Quaise Energy announced the first close of a $134 million Series B on July 7, led by Prelude Ventures with strategic participation from Japanese energy majors JERA and Idemitsu. The Houston- and California-based startup is developing drilling technology that uses ultra-high-frequency millimeter waves to bore up to 15 kilometers into the Earth's crust.
That depth matters because it's deep enough to reach superhot geothermal reservoirs above 400°C -- hot enough to run a conventional power plant -- almost anywhere on the planet, not just in the geologically fortunate regions (like Iceland or parts of the western US) where conventional geothermal already works. Millimeter-wave drilling is designed to cut through hard rock far faster and deeper than mechanical drill bits, the core technical bet the company has been derisking since its MIT spinout origins.
“For infrastructure-focused GPs, the read is that "power for AI" is now investable well beyond just building more gas turbines or solar farms.”
The strategic backing from JERA and Idemitsu -- two of Japan's largest energy importers -- signals interest from utilities looking to diversify away from imported fossil fuels toward a domestically drillable baseload source, a dynamic playing out in parallel with Japan's broader push into next-generation nuclear and hydrogen.

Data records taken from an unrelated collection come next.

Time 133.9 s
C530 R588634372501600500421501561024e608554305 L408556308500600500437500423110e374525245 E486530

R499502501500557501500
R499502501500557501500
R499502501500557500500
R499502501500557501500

Quaise's raise landed the same week as Proxima Fusion's €411 million fusion round, and together they're the clearest signal yet that venture and strategic capital are treating next-generation baseload power as its own hot category in 2026, driven directly by AI data centers' voracious and inflexible power appetite. For infrastructure-focused GPs, the read is that "power for AI" is now investable well beyond just building more gas turbines or solar farms.